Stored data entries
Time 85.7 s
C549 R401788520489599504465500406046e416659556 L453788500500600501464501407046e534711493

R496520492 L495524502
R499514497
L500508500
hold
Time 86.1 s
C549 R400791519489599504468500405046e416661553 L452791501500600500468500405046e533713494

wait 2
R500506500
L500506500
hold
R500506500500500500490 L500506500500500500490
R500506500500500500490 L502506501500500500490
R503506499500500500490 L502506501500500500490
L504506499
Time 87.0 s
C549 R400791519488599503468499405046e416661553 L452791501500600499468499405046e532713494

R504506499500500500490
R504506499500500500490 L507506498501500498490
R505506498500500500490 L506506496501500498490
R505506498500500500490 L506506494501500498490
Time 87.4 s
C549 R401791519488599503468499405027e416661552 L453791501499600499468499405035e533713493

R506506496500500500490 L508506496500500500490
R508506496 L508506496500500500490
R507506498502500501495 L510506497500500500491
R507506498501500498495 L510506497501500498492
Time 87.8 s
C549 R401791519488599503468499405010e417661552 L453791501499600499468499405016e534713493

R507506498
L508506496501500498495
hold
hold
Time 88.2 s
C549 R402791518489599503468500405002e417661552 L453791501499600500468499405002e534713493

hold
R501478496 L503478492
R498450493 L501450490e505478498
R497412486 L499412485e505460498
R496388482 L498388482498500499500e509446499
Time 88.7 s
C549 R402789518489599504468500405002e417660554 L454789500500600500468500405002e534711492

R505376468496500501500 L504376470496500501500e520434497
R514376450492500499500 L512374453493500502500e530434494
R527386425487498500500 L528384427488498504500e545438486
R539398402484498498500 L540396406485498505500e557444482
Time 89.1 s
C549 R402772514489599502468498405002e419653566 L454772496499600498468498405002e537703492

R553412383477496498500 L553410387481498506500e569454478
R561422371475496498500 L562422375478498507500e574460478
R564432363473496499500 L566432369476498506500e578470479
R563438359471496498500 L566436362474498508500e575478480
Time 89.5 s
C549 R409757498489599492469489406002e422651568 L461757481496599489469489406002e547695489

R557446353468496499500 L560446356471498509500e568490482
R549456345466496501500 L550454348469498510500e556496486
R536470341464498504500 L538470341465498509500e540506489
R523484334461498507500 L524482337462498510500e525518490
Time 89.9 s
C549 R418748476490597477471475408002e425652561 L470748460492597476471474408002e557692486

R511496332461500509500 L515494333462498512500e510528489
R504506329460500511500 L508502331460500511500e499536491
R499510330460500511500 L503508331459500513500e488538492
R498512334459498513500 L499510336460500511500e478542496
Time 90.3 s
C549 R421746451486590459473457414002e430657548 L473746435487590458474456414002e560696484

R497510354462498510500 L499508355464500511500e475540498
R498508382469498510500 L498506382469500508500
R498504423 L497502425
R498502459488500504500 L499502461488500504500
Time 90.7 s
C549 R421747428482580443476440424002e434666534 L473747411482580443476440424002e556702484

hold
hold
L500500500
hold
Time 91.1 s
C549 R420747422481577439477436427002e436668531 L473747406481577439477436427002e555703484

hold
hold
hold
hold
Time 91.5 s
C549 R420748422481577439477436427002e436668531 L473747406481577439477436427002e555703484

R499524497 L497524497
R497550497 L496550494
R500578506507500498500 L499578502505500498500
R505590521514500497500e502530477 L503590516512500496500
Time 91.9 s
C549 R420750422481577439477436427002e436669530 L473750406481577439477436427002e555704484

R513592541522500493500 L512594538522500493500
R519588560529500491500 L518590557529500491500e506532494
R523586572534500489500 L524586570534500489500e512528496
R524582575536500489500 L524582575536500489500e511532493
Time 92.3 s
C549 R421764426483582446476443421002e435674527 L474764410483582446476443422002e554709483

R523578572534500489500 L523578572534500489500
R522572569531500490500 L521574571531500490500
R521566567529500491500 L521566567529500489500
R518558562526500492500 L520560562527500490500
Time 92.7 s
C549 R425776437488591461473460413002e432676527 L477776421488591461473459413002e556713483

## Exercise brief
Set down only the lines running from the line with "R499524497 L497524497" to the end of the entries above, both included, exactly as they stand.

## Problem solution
R499524497 L497524497
R497550497 L496550494
R500578506507500498500 L499578502505500498500
R505590521514500497500e502530477 L503590516512500496500
Time 91.9 s
C549 R420750422481577439477436427002e436669530 L473750406481577439477436427002e555704484

R513592541522500493500 L512594538522500493500
R519588560529500491500 L518590557529500491500e506532494
R523586572534500489500 L524586570534500489500e512528496
R524582575536500489500 L524582575536500489500e511532493
Time 92.3 s
C549 R421764426483582446476443421002e435674527 L474764410483582446476443422002e554709483

R523578572534500489500 L523578572534500489500
R522572569531500490500 L521574571531500490500
R521566567529500491500 L521566567529500489500
R518558562526500492500 L520560562527500490500
Time 92.7 s
C549 R425776437488591461473460413002e432676527 L477776421488591461473459413002e556713483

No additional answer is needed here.